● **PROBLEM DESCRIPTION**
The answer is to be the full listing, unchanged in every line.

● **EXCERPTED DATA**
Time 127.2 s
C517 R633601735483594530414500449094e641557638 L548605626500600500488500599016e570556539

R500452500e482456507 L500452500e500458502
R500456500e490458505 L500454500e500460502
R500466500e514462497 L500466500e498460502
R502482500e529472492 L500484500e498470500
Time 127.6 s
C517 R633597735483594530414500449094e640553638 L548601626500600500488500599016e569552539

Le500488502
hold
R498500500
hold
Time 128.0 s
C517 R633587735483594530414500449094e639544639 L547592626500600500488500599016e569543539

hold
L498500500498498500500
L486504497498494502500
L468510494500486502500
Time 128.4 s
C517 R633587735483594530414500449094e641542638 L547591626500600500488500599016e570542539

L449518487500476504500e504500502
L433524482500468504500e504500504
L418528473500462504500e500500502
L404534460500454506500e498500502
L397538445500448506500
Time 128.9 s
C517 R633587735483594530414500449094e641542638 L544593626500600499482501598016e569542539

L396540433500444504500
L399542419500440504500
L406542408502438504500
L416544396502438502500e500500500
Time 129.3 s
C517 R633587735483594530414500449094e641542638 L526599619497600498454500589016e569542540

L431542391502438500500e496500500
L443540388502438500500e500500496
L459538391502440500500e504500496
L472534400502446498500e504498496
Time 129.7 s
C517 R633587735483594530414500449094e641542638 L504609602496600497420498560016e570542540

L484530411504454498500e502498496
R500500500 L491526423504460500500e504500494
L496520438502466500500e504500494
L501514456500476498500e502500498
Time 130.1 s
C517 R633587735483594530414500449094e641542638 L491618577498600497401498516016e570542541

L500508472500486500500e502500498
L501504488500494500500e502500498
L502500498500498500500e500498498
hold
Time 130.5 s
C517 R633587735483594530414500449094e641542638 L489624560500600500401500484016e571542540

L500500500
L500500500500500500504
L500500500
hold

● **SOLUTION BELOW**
Time 127.2 s
C517 R633601735483594530414500449094e641557638 L548605626500600500488500599016e570556539

R500452500e482456507 L500452500e500458502
R500456500e490458505 L500454500e500460502
R500466500e514462497 L500466500e498460502
R502482500e529472492 L500484500e498470500
Time 127.6 s
C517 R633597735483594530414500449094e640553638 L548601626500600500488500599016e569552539

Le500488502
hold
R498500500
hold
Time 128.0 s
C517 R633587735483594530414500449094e639544639 L547592626500600500488500599016e569543539

hold
L498500500498498500500
L486504497498494502500
L468510494500486502500
Time 128.4 s
C517 R633587735483594530414500449094e641542638 L547591626500600500488500599016e570542539

L449518487500476504500e504500502
L433524482500468504500e504500504
L418528473500462504500e500500502
L404534460500454506500e498500502
L397538445500448506500
Time 128.9 s
C517 R633587735483594530414500449094e641542638 L544593626500600499482501598016e569542539

L396540433500444504500
L399542419500440504500
L406542408502438504500
L416544396502438502500e500500500
Time 129.3 s
C517 R633587735483594530414500449094e641542638 L526599619497600498454500589016e569542540

L431542391502438500500e496500500
L443540388502438500500e500500496
L459538391502440500500e504500496
L472534400502446498500e504498496
Time 129.7 s
C517 R633587735483594530414500449094e641542638 L504609602496600497420498560016e570542540

L484530411504454498500e502498496
R500500500 L491526423504460500500e504500494
L496520438502466500500e504500494
L501514456500476498500e502500498
Time 130.1 s
C517 R633587735483594530414500449094e641542638 L491618577498600497401498516016e570542541

L500508472500486500500e502500498
L501504488500494500500e502500498
L502500498500498500500e500498498
hold
Time 130.5 s
C517 R633587735483594530414500449094e641542638 L489624560500600500401500484016e571542540

L500500500
L500500500500500500504
L500500500
hold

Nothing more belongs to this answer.